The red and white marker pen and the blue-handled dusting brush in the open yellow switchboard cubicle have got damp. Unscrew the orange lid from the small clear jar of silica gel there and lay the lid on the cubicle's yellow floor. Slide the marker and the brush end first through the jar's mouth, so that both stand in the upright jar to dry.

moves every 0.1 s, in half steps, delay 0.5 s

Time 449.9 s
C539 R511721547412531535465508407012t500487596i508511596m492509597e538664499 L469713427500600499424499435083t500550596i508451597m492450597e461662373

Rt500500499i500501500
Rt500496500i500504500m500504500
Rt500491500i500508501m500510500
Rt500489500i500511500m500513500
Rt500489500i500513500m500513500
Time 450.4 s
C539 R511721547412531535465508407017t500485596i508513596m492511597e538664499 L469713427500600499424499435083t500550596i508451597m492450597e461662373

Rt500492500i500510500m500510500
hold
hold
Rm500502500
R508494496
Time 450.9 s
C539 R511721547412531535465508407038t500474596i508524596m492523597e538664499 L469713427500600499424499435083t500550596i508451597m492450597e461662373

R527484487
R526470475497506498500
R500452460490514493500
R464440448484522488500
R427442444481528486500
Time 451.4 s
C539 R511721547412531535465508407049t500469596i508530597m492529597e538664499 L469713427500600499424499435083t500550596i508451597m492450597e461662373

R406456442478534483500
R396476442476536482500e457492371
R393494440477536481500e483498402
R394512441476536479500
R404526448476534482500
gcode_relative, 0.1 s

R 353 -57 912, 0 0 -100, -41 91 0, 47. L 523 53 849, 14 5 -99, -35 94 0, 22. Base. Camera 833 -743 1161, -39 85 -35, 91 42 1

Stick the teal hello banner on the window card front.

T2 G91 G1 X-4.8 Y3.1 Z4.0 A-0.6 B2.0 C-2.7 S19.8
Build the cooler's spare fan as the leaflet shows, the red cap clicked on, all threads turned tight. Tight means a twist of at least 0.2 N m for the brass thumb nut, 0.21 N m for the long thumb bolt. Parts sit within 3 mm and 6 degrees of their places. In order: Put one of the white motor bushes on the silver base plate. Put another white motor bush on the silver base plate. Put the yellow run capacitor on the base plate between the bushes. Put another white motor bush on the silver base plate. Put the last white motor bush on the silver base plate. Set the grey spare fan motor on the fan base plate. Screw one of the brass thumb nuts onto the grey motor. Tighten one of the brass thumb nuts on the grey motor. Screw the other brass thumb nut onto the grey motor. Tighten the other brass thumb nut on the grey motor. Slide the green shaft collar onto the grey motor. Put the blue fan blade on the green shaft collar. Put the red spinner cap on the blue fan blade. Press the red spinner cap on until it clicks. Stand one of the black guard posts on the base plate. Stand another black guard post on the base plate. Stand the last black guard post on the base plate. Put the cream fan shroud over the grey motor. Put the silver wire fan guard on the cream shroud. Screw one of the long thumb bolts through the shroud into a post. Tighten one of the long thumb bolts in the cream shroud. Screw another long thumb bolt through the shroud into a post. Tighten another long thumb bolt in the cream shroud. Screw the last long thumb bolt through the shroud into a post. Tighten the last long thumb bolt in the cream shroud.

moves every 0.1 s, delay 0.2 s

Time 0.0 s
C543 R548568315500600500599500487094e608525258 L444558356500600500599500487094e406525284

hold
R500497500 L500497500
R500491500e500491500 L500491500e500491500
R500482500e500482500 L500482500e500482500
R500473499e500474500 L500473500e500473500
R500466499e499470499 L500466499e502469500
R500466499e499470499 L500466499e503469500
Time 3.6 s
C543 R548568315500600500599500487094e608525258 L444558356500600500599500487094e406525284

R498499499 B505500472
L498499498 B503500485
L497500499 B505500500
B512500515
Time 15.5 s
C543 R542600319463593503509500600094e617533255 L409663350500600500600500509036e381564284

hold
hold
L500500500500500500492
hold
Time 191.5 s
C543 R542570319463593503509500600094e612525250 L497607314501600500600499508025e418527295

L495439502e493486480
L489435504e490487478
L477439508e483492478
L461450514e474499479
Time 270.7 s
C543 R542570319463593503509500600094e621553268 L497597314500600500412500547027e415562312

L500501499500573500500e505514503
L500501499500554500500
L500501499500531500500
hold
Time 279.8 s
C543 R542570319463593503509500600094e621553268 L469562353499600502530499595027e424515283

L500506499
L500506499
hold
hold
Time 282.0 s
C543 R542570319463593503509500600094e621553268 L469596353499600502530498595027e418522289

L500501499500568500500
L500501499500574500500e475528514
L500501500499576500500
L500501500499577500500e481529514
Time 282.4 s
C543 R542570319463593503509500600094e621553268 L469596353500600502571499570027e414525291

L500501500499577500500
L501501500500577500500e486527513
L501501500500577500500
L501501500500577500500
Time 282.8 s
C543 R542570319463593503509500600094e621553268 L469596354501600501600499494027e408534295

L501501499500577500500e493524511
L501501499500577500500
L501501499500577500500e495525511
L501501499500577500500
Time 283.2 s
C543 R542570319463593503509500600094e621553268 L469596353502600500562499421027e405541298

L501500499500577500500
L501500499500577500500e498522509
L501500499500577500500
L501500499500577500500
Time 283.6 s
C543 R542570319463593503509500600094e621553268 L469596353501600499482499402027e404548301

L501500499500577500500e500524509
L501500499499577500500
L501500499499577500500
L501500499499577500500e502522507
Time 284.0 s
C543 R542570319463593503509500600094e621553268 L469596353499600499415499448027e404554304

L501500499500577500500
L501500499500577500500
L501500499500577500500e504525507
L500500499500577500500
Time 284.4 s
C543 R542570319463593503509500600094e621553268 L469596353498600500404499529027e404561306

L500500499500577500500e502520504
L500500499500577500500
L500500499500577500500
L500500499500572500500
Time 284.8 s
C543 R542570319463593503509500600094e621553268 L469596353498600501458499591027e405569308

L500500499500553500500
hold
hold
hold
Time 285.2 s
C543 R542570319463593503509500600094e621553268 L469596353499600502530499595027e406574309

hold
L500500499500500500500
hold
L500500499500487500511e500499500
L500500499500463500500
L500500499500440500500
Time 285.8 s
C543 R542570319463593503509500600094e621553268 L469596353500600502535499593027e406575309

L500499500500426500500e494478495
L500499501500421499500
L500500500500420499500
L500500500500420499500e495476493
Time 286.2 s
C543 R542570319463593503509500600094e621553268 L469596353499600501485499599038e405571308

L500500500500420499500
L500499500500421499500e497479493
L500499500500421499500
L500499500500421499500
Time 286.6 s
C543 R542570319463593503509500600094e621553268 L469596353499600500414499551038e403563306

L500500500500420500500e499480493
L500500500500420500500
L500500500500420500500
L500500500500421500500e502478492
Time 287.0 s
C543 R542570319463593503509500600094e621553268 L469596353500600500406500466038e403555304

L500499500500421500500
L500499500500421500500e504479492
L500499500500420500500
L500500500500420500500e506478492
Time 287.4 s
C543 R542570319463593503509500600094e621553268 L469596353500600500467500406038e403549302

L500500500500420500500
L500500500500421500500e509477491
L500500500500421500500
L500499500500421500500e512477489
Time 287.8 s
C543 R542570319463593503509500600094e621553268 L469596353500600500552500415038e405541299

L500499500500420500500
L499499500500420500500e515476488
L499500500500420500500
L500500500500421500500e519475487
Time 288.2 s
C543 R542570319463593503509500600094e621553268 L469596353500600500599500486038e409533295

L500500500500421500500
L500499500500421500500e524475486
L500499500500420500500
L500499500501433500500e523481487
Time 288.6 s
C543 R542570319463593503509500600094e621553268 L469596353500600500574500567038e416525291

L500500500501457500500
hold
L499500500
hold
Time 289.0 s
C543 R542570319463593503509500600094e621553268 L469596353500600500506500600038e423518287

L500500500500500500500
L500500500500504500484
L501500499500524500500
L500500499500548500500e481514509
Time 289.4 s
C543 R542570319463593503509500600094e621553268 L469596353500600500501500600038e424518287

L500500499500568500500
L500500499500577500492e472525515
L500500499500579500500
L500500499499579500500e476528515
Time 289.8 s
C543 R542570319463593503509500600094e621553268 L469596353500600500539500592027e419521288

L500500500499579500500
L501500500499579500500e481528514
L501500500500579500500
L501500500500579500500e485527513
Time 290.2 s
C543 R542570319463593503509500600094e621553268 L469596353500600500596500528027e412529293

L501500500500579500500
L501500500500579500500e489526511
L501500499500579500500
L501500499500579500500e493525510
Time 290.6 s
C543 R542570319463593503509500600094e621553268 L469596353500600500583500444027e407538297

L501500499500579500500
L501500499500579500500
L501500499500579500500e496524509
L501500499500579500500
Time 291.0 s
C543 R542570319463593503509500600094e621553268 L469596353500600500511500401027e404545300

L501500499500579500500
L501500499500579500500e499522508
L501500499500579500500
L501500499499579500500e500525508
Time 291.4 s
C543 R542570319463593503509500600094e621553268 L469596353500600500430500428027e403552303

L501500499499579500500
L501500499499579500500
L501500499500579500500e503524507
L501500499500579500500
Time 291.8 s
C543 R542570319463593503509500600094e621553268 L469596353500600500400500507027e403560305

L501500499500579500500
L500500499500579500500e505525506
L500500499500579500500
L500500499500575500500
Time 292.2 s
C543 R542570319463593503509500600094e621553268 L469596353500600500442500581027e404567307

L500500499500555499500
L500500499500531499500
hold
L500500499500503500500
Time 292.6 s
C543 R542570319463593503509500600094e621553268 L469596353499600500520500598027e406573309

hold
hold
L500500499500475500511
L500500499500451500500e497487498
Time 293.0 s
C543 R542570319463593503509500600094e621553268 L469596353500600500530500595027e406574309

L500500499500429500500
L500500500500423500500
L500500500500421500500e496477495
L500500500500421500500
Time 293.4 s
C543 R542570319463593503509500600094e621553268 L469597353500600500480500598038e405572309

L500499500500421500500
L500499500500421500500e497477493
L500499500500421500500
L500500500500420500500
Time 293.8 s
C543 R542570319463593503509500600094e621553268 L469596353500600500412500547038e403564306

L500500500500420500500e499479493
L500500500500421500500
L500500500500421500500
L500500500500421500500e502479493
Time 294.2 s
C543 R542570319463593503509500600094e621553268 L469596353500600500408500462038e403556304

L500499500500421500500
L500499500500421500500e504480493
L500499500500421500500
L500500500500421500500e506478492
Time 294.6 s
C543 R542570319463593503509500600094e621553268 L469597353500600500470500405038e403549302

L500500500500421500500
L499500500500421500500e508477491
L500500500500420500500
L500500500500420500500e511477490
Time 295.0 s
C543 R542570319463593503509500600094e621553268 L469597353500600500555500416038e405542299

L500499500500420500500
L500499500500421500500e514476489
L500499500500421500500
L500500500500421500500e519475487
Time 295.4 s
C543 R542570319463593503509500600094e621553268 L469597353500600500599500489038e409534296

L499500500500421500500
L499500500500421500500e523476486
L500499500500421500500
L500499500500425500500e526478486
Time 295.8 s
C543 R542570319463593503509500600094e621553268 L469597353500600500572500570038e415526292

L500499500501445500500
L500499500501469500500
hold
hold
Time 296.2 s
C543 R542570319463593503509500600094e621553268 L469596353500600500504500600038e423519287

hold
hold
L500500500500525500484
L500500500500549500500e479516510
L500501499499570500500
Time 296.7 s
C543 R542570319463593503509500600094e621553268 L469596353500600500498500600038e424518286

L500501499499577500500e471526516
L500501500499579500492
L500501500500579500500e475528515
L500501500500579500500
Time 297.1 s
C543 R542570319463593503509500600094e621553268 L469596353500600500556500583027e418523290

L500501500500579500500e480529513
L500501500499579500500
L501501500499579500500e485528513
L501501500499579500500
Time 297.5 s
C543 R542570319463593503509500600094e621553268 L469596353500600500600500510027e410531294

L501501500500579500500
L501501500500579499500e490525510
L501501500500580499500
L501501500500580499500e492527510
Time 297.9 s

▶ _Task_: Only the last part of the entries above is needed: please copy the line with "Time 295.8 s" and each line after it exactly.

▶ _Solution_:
Time 295.8 s
C543 R542570319463593503509500600094e621553268 L469597353500600500572500570038e415526292

L500499500501445500500
L500499500501469500500
hold
hold
Time 296.2 s
C543 R542570319463593503509500600094e621553268 L469596353500600500504500600038e423519287

hold
hold
L500500500500525500484
L500500500500549500500e479516510
L500501499499570500500
Time 296.7 s
C543 R542570319463593503509500600094e621553268 L469596353500600500498500600038e424518286

L500501499499577500500e471526516
L500501500499579500492
L500501500500579500500e475528515
L500501500500579500500
Time 297.1 s
C543 R542570319463593503509500600094e621553268 L469596353500600500556500583027e418523290

L500501500500579500500e480529513
L500501500499579500500
L501501500499579500500e485528513
L501501500499579500500
Time 297.5 s
C543 R542570319463593503509500600094e621553268 L469596353500600500600500510027e410531294

L501501500500579500500
L501501500500579499500e490525510
L501501500500580499500
L501501500500580499500e492527510
Time 297.9 s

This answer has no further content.